Just before coming to Union, I completed a poem installation at a show in Finland which took the form of a walking labyrinth. It was built to be wheelchair accessible, since I often use a wheelchair especially in the warmer months when my heart stops working as well.

Tracing the form of a one-circut labyrinth, I printed the text of the poem from antique wooden letterpress type into plates of porcelain, which I suspended along the line of the path with silver chain. Because of my energy limitations, the plates were rolled out and made by a number of my non-artist friends and neighbors in Finland, a total of 9 people showed up over the course of a week to roll out slabs for me to print into. Becoming disabled has, in part, meant accessing and fully relying on community care networks not just for my research and production but often for daily survival. When I’m bedridden, for example, my neighbors bring me food and feed my cat.

To read the whole poem, you have to enter and complete the labyrinth. The idea was to slow down the bodymind to the pace of criptime through the action of the labyrinth. Rebecca Solnit writes in The Faraway Nearby of labyrinths: “A labyrinth is an ancient device that compresses a journey into a small space, winds up a path like thread on spool. It contains beginning, confusion, perseverance, arrival, and return. There at last the metaphysical journey of your life and your actual movements are one and the same. … In this folding up of great distance into small space, the labyrinth resembles two other manmade things: a spool of thread and the lines and pages of a book. Imagine all the sentences in a book as a single thread around a spool…imagine they could be unwound, that you could walk the line they make, or are walking it.”

A labyrinth is a way to take the longest possible time to traverse the shortest possible space. It felt like a perfect image for chronic illness time, for crip time. A handful of the plates broke in the kiln, and without the time or energy to make more, I decided to work with the broken pieces where I could.
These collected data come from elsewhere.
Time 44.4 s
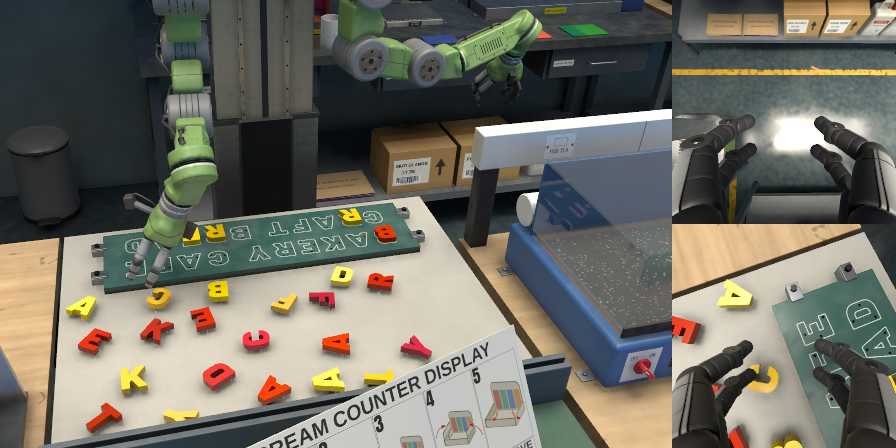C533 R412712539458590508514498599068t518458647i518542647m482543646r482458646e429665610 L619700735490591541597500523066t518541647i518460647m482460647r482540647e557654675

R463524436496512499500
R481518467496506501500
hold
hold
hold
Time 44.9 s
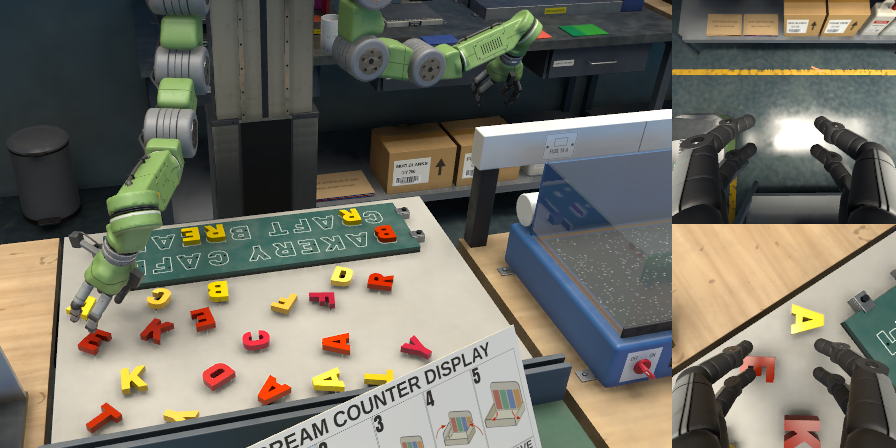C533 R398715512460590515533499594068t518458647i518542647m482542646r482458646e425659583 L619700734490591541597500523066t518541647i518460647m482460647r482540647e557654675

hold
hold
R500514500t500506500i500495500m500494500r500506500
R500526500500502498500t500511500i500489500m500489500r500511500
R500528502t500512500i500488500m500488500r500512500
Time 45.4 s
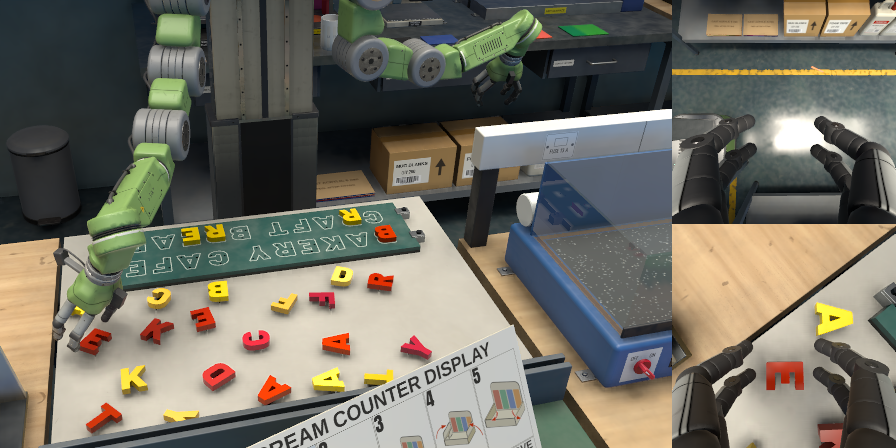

The poem itself is about a dead tree, a tree that is very important to the village I live in in Finland, despite the fact that it has died. Through the tree I think about how we can refuse the disposability of able-bodiedness in capitalism. Here’s the poem:


All this is to say that disability has become central to my creative research and work. I have yet to incorporate it fully into my teaching, except in terms of applying accessibility practices to my class set up. I hope next year to develop a class or a reading group on criplit, but haven’t had the energy or time to do it while I’ve been teaching.